Je pense que toi, plusieurs membres du forum, moi inclus, on a plein de bonnes idées pour faire économiser de l’argent dans les infrastructures publiques de transport en commun, mais malheureusement, on a une classe politique qui veut décider des choses dont ils n’ont absolument pas la compétence pour décider et on se ramasse avec un énorme structure administrative qui fait seulement des demi-projets.
TL;DR: Les employés de L’ARTM et la STM font ce qu’on leur dit.
Effectivement je ne suis pas un défenseur que les gouvernements devraient gérer l’argent donner aux OPTC, ce que je voulais dire c’est que les deux choses doivent êtres faites en même temps, donner plus de financement et réformer les agences pour qu’elles soient réellement capable de répondre à la tâche. Sinon, on va se retrouver avec une situation comme en Ontario, où oui ils ont l’argent, mais chaque prolongements et nouveau projet est plus cher que l’autre et une agence incapable de compléter ses projets au final ils vont probablement frapper un mur où il ne sera plus acceptable de financer un projet.
Exo vient de proposer le rachat et l’électrification de la ligne Saint-Jérôme pour offrir un service toute la journée.
C’est d’ailleurs remonté dans certains rapports de planification et développement de l’ARTM.

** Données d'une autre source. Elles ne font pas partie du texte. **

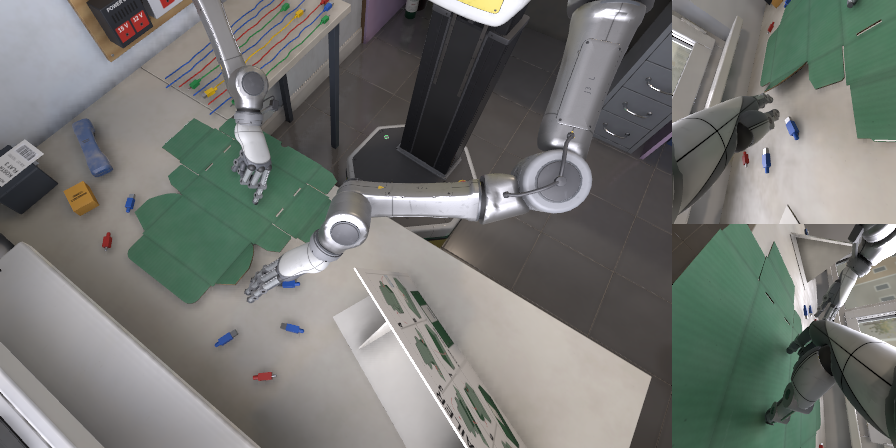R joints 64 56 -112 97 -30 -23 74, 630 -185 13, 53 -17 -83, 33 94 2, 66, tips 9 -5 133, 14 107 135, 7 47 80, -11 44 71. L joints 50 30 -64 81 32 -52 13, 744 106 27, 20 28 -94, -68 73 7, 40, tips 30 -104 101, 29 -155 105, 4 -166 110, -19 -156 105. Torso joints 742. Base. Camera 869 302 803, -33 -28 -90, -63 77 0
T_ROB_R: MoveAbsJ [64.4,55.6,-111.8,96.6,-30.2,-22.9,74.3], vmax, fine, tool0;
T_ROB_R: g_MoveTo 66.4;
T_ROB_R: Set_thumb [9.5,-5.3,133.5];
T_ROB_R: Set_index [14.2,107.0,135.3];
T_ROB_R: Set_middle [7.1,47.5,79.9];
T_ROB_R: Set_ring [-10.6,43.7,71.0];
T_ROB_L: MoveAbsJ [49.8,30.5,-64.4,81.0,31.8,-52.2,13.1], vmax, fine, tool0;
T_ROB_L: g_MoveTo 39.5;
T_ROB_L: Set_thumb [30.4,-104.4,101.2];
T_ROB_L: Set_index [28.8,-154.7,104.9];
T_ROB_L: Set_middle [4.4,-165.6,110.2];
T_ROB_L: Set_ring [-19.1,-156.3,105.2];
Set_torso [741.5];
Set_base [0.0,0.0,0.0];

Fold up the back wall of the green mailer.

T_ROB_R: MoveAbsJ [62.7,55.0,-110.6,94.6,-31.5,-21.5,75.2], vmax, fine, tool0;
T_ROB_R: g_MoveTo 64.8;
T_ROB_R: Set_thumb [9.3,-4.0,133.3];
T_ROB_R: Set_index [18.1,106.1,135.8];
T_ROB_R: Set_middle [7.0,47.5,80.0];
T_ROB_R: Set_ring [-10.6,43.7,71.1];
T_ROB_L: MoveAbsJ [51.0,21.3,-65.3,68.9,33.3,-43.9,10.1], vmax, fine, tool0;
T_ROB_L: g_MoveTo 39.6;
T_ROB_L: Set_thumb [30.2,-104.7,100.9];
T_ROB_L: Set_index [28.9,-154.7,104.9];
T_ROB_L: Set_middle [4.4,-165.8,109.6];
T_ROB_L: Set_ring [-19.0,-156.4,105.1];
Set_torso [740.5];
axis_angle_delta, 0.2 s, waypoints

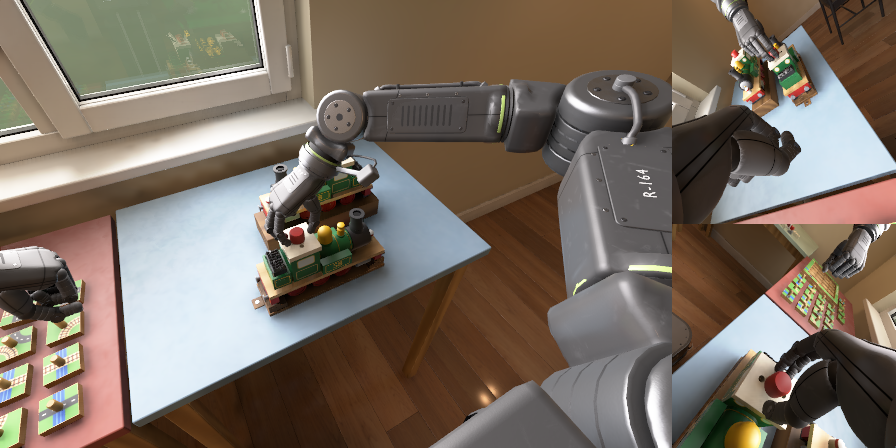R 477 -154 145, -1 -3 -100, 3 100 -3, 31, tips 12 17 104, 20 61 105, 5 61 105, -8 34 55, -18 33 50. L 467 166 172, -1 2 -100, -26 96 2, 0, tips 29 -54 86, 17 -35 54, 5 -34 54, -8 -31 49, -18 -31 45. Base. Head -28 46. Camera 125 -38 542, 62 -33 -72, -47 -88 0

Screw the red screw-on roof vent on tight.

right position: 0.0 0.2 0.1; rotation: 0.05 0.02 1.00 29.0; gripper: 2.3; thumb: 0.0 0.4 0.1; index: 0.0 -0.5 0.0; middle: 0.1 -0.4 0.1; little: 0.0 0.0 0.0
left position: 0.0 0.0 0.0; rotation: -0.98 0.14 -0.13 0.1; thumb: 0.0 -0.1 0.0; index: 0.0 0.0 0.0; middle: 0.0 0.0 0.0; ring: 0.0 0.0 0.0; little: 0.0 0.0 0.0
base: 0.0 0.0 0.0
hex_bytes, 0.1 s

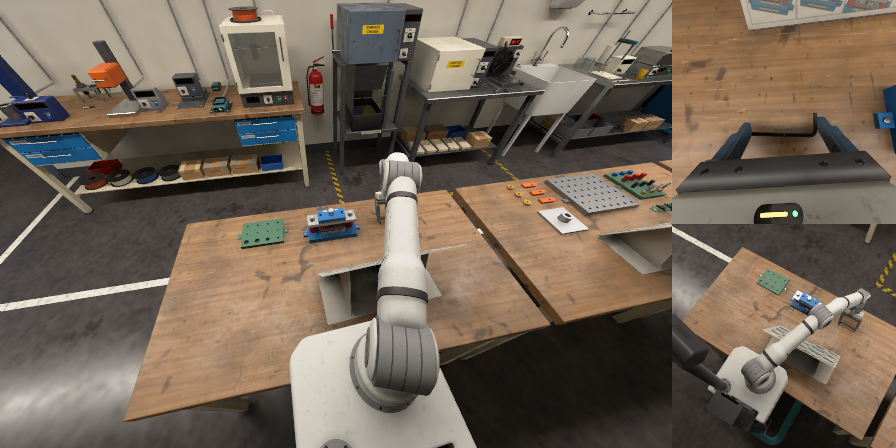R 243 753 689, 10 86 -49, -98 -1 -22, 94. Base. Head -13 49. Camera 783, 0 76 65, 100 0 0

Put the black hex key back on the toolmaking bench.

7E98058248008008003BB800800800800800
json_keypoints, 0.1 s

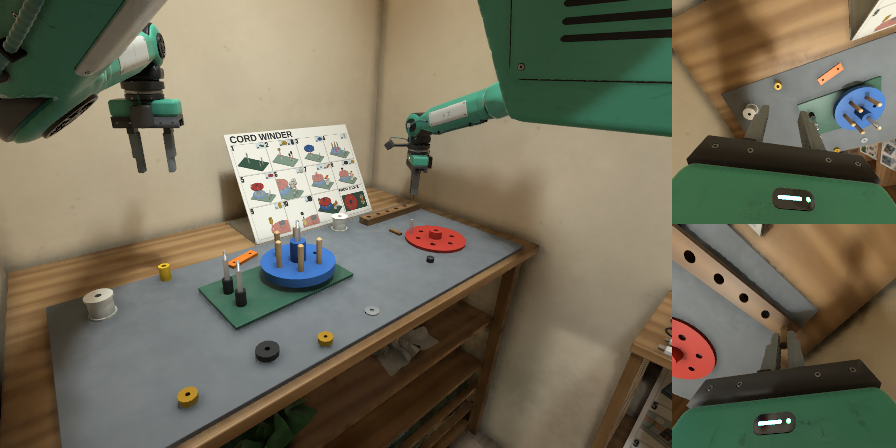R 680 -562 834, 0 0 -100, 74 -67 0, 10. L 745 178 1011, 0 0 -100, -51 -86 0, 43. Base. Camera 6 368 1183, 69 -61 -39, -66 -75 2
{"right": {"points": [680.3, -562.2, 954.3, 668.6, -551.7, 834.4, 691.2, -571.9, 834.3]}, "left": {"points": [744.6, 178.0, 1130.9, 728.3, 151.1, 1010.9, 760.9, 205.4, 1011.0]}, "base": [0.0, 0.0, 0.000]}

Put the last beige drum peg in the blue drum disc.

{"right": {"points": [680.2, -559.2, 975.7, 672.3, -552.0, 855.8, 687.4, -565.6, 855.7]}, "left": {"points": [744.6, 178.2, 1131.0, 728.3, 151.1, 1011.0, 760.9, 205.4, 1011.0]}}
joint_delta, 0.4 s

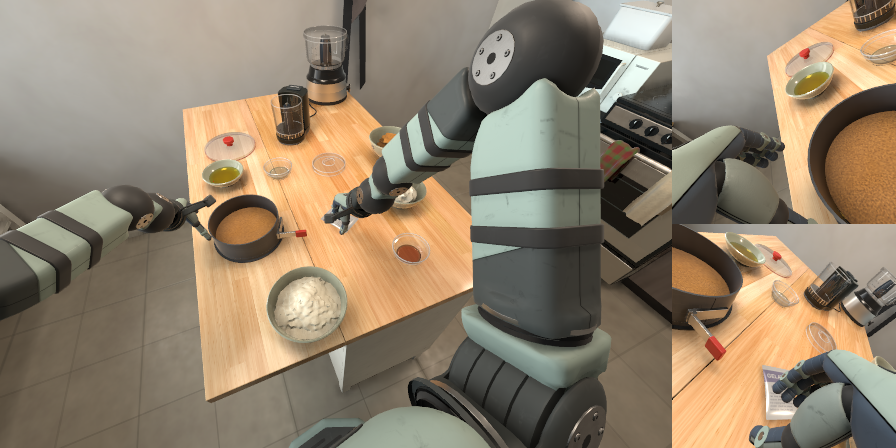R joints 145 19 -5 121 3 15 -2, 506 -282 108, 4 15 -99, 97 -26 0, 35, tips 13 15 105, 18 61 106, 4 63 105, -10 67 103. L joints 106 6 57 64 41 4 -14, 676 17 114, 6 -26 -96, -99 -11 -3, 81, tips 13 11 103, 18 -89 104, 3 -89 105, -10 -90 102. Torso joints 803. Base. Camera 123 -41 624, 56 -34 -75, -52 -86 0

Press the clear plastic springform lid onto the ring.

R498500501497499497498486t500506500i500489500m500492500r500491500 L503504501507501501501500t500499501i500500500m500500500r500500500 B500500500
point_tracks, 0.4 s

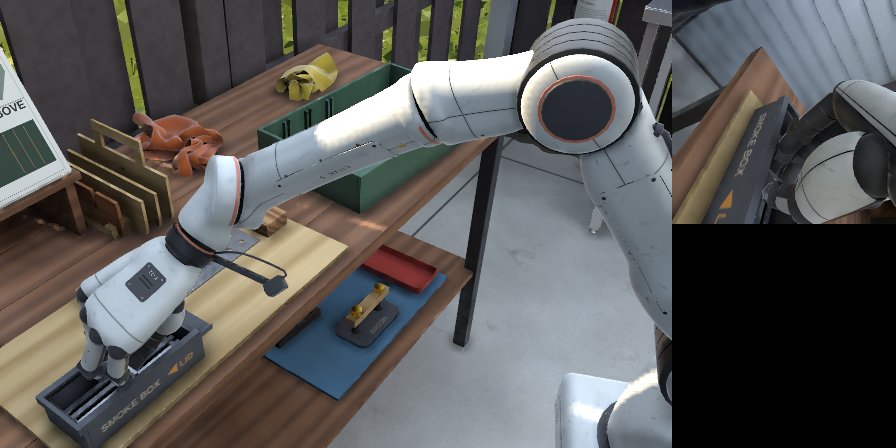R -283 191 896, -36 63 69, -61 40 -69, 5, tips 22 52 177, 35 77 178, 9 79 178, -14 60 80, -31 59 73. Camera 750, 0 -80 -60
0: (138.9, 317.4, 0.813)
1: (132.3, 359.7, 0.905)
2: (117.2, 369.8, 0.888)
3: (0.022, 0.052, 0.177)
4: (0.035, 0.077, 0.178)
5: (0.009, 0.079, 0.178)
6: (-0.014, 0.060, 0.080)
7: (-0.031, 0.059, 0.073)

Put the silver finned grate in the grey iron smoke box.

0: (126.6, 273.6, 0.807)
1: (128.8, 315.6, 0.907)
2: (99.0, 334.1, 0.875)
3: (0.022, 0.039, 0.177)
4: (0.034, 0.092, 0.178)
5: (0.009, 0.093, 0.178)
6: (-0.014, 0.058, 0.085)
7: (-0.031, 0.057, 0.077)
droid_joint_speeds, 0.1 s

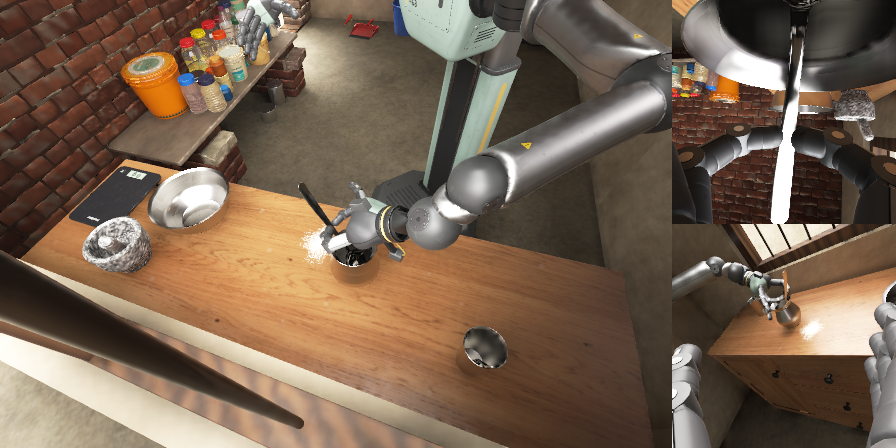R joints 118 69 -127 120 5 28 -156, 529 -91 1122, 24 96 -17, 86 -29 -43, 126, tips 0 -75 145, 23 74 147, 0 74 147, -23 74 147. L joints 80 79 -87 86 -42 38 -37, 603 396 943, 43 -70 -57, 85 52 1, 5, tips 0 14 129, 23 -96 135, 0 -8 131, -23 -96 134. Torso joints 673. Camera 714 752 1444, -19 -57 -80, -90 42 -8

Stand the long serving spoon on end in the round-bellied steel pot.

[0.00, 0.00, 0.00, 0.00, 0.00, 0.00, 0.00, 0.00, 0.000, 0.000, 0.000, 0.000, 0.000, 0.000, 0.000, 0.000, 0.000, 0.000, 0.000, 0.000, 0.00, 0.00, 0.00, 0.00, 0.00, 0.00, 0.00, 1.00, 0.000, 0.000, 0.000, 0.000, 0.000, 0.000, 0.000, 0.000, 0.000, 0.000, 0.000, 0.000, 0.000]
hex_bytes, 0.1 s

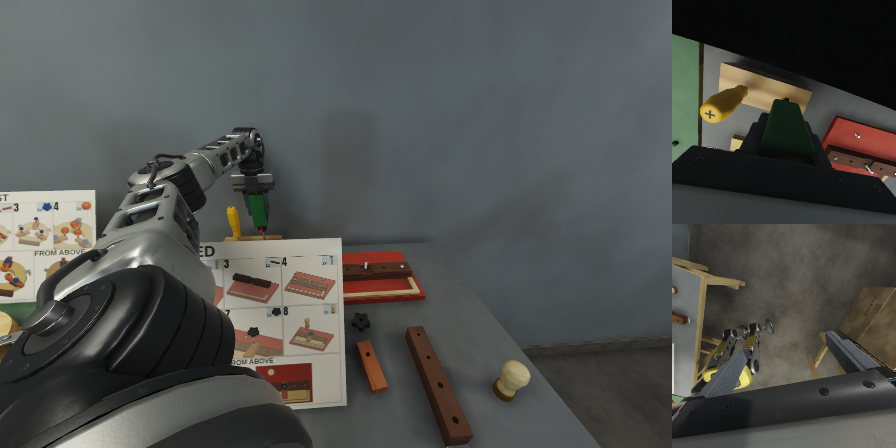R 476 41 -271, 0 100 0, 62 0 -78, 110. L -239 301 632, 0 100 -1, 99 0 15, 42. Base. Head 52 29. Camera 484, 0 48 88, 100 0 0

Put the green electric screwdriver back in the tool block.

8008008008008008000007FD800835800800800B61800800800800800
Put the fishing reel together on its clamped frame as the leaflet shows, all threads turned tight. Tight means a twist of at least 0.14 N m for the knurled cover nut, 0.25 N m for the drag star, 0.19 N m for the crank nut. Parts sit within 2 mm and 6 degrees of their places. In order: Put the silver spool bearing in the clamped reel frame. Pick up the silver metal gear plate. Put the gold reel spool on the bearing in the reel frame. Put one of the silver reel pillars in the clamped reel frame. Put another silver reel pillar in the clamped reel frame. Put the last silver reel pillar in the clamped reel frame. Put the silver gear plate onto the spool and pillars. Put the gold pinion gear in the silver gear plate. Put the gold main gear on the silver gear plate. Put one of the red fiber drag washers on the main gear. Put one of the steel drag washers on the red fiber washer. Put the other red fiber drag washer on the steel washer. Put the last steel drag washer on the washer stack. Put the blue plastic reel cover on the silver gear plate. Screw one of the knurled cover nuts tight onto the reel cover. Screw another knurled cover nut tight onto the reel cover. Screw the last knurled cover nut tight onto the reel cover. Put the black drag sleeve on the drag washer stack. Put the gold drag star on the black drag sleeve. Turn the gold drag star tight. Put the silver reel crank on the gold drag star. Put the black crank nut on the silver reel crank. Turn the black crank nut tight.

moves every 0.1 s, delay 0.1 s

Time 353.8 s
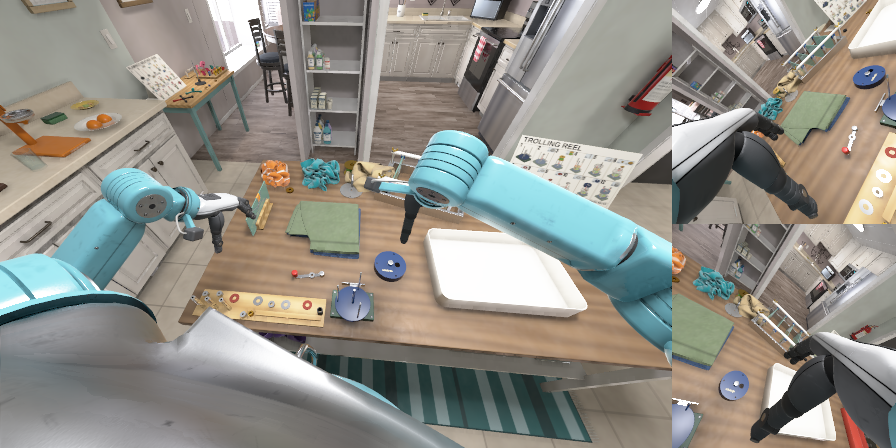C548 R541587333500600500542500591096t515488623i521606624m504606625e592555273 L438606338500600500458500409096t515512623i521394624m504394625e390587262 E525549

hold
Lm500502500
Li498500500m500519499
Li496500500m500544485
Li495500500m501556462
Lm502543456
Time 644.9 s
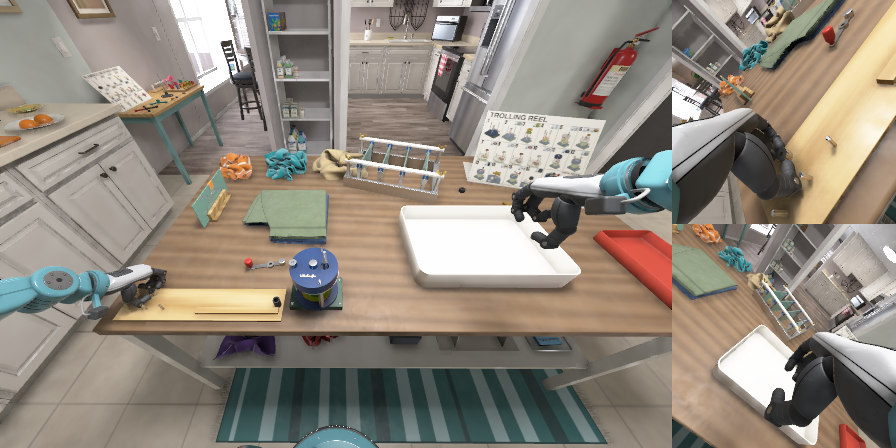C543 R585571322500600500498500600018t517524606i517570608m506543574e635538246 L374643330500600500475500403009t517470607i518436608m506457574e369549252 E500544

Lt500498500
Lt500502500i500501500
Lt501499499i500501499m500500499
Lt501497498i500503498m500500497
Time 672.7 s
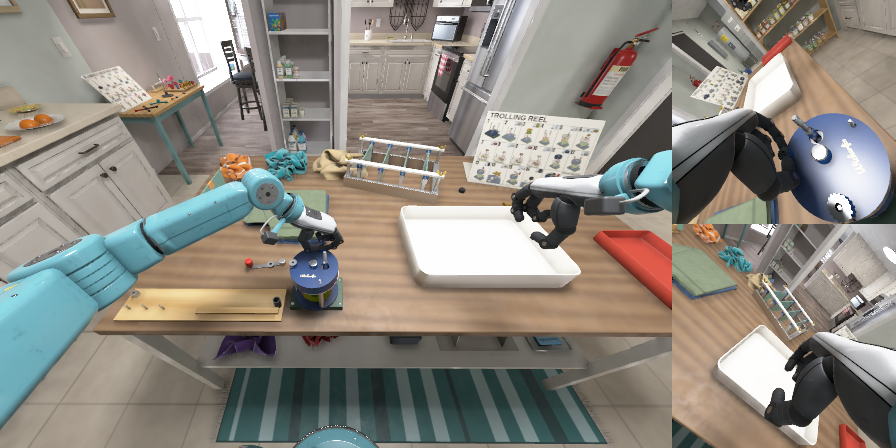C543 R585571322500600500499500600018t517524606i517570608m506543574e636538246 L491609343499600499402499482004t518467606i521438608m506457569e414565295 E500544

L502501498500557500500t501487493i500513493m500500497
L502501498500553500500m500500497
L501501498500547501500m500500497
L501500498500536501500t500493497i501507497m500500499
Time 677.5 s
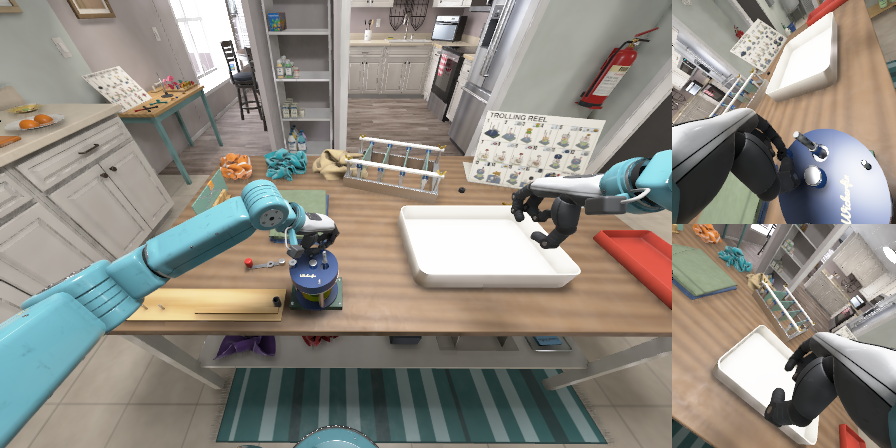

On embauche souvent des firmes de consultants comme SYSTRA (codétenue par la RATP et la SNCF) pour mener ce genre d’études. Je serais moins porté à questionner l’expertise que les paramètres qui précèdent ces études et en influent les résultats (politiques, finances, etc).
Effectivement, mais de un c’est exo et non l’ARTM et de deux on ne parle pas de vraie électrification, mais d’utiliser des locomotives à batteries ce qui pour moi ne devrait même pas être considéré comme une vraie électrification.
Alors oui c’est une bonne première étape, mais considérant le fait que la sub est déjà partiellement détenu, l’arrivé du tgv et le potentiel une électrification par caténaire aurait dû être la base.